Who, when they were come down,— Hence it appears very probable, that the Spirit, in some or other of his miraculous powers, had been conferred upon all the Christian converts hitherto; and it was highly proper that the Samaritans should have that divine gift, both as a confirmation of the truth of the Christian doctrine in general, and as an evidence to them in particular, that however they had been formerly hated by the Jews, yet, under the gospel, they might be equally acceptable to God with the Jews, and be as openly and fully entitled to all the privileges of the church, and of the people of God. From what follows it is plain, that the Holy Spirit was here conferred in his supernatural and miraculous influences; for Simon the magician saw some of the wondrous effects of that divine gift immediately, by the new converts speaking languages which they had never learned, or prophesying, or working miracles; and it was this which made him so earnestly covet that apostolic power. They who fancy that the apostles at this time conferred only those which have been commonly called the standing, or the sanctifying influences of the Spirit, surely cannot deny, that if their power had been so limited, their bestowing of the gift of the Holy Ghost would have been otherwise expressed; as the whole work of grace, from the first dawning of the divine light to the perfection of it, originates in the influences of the Holy Spirit. Nor would that magician, very probably, have given any thing, either for the sanctifying influences of the Spirit, or for the power to confer them upon others, supposing God would have bestowed such an extraordinary favour upon him.

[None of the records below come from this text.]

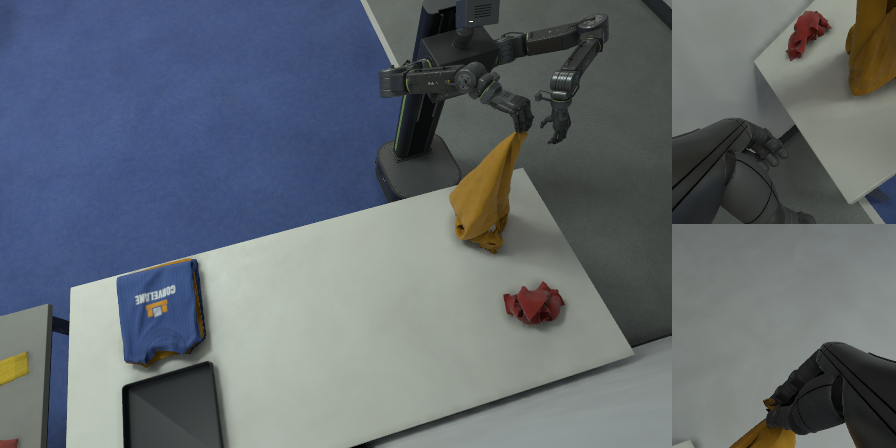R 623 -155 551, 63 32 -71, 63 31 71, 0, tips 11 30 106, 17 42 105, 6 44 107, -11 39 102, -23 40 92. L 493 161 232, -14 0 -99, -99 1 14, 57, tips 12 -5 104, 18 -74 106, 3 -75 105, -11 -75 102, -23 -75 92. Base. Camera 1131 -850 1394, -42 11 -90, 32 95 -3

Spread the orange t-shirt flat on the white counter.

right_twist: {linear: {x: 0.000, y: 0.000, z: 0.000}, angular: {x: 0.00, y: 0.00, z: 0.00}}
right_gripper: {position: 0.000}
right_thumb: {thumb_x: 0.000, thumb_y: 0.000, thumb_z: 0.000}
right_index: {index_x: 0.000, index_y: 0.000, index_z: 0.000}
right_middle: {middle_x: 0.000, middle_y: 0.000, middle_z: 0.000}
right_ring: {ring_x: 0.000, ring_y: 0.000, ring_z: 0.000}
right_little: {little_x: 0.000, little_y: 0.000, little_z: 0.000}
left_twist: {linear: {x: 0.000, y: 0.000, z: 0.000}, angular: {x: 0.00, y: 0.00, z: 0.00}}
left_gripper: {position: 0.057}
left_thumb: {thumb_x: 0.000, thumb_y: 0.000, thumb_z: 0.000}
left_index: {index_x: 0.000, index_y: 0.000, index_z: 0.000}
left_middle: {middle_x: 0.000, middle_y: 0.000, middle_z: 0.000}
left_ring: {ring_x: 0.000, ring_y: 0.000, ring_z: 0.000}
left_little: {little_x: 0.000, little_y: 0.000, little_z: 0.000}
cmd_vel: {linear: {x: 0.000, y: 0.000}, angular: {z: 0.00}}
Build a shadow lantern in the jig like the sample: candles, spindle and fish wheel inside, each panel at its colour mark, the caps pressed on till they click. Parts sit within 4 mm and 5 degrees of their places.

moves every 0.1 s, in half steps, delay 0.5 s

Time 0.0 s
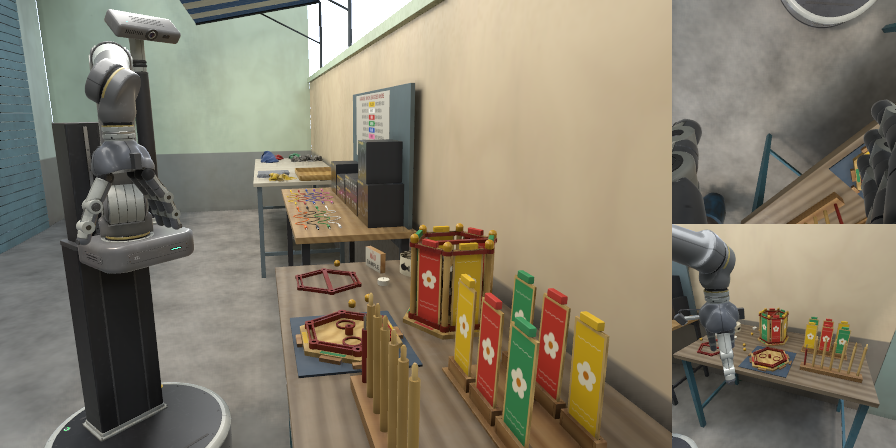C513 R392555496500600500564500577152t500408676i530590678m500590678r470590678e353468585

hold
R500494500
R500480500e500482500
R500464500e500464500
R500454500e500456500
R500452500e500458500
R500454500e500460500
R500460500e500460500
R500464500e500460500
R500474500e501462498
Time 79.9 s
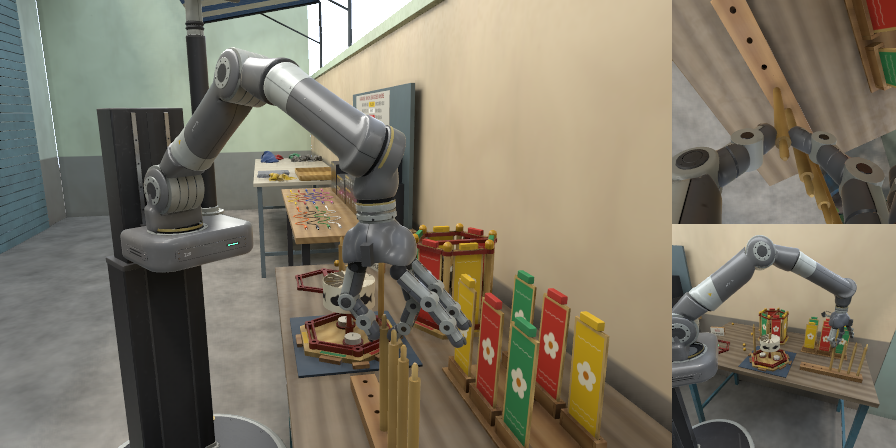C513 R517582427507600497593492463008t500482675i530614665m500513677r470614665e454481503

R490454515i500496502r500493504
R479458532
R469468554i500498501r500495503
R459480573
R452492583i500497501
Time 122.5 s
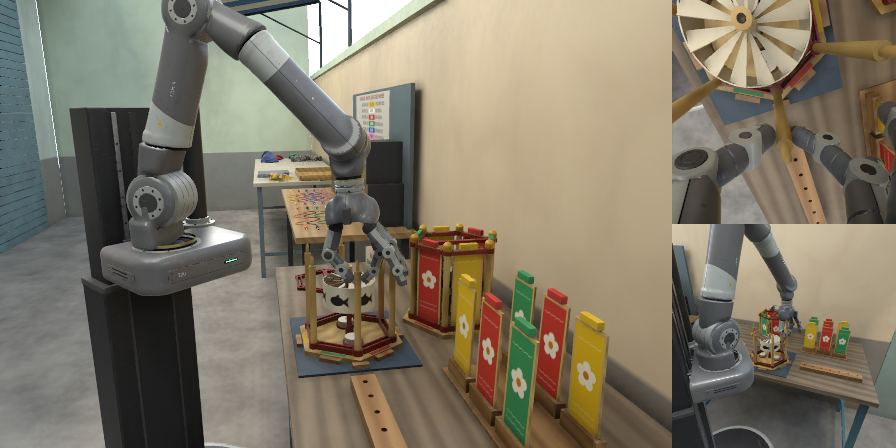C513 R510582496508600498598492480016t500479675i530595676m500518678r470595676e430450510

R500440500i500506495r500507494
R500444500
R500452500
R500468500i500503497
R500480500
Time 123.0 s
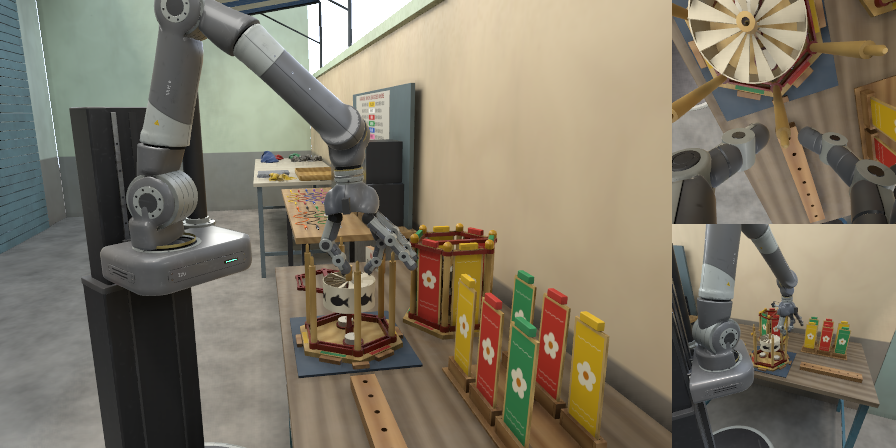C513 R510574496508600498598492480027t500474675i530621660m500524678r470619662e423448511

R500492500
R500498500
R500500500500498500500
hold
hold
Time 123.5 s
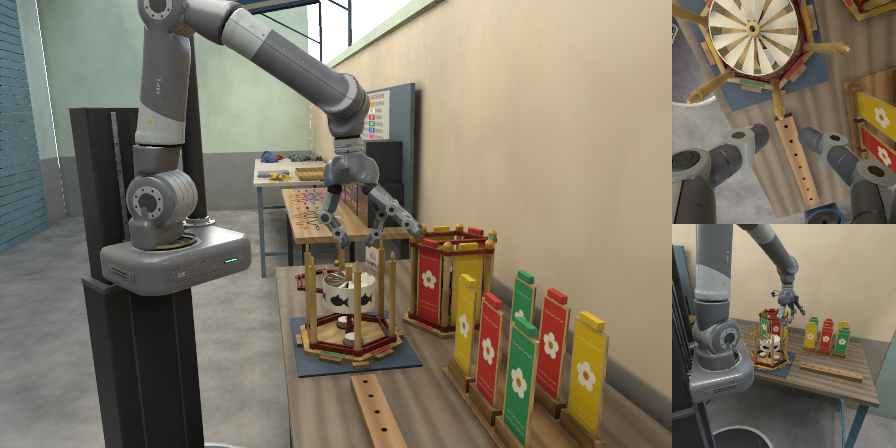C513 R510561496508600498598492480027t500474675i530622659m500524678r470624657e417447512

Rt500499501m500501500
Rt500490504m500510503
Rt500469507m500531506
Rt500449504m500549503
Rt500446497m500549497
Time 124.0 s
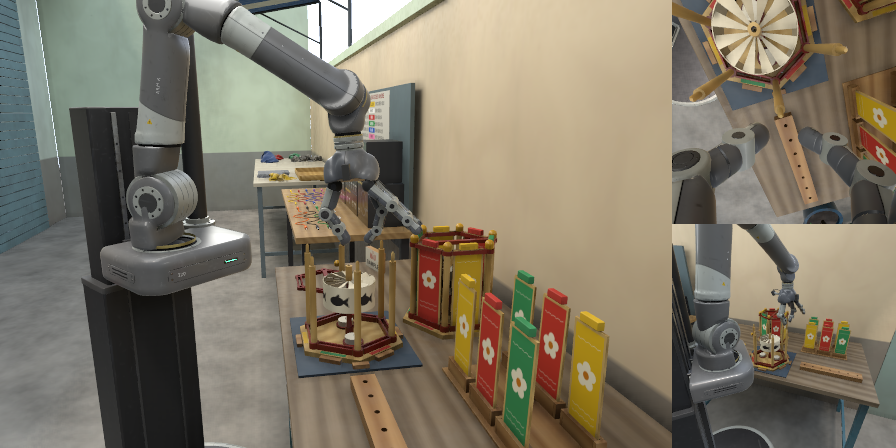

The apostles, who alone had a power of imparting them, appear to have conferred some or other of the miraculous gifts upon all adult Christians wherever they came. Upon the apostles themselves, and the rest of the hundred and twenty, the Spirit was poured down immediately from heaven, and without the laying on of the hands of any man; but upon the other Jewish converts, the apostles laid their hands, and thereby conferred that divine gift. As the Samaritans were now Jews by religion, and many of them even descended from Jewish parents, and as our Lord himself had during his own personal ministry treated them as Jews, there was no occasion for the pouring down of the Holy Spirit, in any of his miraculous gifts, upon them before baptism, to prepare the way for their being received into the Christian church: as there manifestly was afterwards in the case of the first-fruits from among the Gentiles: and, on the other hand, supposing the Samaritans had not been favoured with any spiritual gifts and miraculous powers; that is, neither before baptism nor after it; they would have come behind other churches, and might thereupon have been ready to question, whether they who had been so peculiarly odious to the Jews, were now accepted of God equally, and to like privileges with the Jews, from among whom came the Saviour and salvation to mankind. The two apostles, therefore, went down, and conferred upon them the extraordinary gifts of the Holy Ghost. Thus, accordingto the wise and beauteous scheme of raising the new creation, the Jewish and Samaritan Christians were both treated alike; and how great soever their mutual aversion had been, the benign spirit of Christianity laid the foundation for abating their mutual prejudices, for healing their unhappy differences, and for making them lookupon one another as brethren in Christ Jesus, and equally acceptable to God; who is in the gospel most plainly declared to be the God and Father, in a peculiarly eminent sense, of all who believe in and obey Christ, whether Jews, Samaritans, or Gentiles.

Acts 8:15-17

15 Who, when they were come down, prayed for them, that they might receive the Holy Ghost:

16 (For as yet he was fallen upon none of them: only they were baptized in the name of the Lord Jesus.)

17 Then laid they their hands on them, and they received the Holy Ghost.